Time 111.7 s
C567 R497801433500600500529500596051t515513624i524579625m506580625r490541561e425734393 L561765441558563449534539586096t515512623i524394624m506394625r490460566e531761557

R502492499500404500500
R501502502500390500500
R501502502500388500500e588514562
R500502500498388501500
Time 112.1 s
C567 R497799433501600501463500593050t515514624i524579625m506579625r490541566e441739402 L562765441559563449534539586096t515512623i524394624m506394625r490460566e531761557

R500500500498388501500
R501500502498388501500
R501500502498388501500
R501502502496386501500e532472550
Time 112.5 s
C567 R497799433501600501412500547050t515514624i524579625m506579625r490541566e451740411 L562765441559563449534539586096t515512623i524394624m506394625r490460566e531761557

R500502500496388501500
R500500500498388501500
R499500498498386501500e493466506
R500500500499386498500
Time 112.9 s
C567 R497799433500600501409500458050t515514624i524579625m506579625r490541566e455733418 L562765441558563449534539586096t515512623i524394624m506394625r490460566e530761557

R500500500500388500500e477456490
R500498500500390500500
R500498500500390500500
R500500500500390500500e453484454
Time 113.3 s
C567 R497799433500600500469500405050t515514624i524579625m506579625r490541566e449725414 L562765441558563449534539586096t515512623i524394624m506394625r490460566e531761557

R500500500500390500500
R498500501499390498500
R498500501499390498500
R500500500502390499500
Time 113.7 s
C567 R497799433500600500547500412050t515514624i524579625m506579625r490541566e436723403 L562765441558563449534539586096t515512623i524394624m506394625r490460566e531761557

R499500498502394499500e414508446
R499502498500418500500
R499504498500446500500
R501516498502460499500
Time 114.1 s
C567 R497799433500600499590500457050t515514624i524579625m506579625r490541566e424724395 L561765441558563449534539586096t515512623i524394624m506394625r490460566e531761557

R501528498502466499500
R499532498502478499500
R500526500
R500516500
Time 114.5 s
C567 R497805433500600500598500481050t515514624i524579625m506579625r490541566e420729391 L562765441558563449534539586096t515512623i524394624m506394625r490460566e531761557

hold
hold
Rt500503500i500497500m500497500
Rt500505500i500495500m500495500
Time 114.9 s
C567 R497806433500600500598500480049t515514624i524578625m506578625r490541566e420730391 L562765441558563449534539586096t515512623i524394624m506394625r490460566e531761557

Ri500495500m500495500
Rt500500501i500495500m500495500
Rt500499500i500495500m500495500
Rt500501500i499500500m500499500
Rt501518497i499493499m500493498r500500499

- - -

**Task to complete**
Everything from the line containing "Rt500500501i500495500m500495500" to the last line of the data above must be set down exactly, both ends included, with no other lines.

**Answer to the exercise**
Rt500500501i500495500m500495500
Rt500499500i500495500m500495500
Rt500501500i499500500m500499500
Rt501518497i499493499m500493498r500500499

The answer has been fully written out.